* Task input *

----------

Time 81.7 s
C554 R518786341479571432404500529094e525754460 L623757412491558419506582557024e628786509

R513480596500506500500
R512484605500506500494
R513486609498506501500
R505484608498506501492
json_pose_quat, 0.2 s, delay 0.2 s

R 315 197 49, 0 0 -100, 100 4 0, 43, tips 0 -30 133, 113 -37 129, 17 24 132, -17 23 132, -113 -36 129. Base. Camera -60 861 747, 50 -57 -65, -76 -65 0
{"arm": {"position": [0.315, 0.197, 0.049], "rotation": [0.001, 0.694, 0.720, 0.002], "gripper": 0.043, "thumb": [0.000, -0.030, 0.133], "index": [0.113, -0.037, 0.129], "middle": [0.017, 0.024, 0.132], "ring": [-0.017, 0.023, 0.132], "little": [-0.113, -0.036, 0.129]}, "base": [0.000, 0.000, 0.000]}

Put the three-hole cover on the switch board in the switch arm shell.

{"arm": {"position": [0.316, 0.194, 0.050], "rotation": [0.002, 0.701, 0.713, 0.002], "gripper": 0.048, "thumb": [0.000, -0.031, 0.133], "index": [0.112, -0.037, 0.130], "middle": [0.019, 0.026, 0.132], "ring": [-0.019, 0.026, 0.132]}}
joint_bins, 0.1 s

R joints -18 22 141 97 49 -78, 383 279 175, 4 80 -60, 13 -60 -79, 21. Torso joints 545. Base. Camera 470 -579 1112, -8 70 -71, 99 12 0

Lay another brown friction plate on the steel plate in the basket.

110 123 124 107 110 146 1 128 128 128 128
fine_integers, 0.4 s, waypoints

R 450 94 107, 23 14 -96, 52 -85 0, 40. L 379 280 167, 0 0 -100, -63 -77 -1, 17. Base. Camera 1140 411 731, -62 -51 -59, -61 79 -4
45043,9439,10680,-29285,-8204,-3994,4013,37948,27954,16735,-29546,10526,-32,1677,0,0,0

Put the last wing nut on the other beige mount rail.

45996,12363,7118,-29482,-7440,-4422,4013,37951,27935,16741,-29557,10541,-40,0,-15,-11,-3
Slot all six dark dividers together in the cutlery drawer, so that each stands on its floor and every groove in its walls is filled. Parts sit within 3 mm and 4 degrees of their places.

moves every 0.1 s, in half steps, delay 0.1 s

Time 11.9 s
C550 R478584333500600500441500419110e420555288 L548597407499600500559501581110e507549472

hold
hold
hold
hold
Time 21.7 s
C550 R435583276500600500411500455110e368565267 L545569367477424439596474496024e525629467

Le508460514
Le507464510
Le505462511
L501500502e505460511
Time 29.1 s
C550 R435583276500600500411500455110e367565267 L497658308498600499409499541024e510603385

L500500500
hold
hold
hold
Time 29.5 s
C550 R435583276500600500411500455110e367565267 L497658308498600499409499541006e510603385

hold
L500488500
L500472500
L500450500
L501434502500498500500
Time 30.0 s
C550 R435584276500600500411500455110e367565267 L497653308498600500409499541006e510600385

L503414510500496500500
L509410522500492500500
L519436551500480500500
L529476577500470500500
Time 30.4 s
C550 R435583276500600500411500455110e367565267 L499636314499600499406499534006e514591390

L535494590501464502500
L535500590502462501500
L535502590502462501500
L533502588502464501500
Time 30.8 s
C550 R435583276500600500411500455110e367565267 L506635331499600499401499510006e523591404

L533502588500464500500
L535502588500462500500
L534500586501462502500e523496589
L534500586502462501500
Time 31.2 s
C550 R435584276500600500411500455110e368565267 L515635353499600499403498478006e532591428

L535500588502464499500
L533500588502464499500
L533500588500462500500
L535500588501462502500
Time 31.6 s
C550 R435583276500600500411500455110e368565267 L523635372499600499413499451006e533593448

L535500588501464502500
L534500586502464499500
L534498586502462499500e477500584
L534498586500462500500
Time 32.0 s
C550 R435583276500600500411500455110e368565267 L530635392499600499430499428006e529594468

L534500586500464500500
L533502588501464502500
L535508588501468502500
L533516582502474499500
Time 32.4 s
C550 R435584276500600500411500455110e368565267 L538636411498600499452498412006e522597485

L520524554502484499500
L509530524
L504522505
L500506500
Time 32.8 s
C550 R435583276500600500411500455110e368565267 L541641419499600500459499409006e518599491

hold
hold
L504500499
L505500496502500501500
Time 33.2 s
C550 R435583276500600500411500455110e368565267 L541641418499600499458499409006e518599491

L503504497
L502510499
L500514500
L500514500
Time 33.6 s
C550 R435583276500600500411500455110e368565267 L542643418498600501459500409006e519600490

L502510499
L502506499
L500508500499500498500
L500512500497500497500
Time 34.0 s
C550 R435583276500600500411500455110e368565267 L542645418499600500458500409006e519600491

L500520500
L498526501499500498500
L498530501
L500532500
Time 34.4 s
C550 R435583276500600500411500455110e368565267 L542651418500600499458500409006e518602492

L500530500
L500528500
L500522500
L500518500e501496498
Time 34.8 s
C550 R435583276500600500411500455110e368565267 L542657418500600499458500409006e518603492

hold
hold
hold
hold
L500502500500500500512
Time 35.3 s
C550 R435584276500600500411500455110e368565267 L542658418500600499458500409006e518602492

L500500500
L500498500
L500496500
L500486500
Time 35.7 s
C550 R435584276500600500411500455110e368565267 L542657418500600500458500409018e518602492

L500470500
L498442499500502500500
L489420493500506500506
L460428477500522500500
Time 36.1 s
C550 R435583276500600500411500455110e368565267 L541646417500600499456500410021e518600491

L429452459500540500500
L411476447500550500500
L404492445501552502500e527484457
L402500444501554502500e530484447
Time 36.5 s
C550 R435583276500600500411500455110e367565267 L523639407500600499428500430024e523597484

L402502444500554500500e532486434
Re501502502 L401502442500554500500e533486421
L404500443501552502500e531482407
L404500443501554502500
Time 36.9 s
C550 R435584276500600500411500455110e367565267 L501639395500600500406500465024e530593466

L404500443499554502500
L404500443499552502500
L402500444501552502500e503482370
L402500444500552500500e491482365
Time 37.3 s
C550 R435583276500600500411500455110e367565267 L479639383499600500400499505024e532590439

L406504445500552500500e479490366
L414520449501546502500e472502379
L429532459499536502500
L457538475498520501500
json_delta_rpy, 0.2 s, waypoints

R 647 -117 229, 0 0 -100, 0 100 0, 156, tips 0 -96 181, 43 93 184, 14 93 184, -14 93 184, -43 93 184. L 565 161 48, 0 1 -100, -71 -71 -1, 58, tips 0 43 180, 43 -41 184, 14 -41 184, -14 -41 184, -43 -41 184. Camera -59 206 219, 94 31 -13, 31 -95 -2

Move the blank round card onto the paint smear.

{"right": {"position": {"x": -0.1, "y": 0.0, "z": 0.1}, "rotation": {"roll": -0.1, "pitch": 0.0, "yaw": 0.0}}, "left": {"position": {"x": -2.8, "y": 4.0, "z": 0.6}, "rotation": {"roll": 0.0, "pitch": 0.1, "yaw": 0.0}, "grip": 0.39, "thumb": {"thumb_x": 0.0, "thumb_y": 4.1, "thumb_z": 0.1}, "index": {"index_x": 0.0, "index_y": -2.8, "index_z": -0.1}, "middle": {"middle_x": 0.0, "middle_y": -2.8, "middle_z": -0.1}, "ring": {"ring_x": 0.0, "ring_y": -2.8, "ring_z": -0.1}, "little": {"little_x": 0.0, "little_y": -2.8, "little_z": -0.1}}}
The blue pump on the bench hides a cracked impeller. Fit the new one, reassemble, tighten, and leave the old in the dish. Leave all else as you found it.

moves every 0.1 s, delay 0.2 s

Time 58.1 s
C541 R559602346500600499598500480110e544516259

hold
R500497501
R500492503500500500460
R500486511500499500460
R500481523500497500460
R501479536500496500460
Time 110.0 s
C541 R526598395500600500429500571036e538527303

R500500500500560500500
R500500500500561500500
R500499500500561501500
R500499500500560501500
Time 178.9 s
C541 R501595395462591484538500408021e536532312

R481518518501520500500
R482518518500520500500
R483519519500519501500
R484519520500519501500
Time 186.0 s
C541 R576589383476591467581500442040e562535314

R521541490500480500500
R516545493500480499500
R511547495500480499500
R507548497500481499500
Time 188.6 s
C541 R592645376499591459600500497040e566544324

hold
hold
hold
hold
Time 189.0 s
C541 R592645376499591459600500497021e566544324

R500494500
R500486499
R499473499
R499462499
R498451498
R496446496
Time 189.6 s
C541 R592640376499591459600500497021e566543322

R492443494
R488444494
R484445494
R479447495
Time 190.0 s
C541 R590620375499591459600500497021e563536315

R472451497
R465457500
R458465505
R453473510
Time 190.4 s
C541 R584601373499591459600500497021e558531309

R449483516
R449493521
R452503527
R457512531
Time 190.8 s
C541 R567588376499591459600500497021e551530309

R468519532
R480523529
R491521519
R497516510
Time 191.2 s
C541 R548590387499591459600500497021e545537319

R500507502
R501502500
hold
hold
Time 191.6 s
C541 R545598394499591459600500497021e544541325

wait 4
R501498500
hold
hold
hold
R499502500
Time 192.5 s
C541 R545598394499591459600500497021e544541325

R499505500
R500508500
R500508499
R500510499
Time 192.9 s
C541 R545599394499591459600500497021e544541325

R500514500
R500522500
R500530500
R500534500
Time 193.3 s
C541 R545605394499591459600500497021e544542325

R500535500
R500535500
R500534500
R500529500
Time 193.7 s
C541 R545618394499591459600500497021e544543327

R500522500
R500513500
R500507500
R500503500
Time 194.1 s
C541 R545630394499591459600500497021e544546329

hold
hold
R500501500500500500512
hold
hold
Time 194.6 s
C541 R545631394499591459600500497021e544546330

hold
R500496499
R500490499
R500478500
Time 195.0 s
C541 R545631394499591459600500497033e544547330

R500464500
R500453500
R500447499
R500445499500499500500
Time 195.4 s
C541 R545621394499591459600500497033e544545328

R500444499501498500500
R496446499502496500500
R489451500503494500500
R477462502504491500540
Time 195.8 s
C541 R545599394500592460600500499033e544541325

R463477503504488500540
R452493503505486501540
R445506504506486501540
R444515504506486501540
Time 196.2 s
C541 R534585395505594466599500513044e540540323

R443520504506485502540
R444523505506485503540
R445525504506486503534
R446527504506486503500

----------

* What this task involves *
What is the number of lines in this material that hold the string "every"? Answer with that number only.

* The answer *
3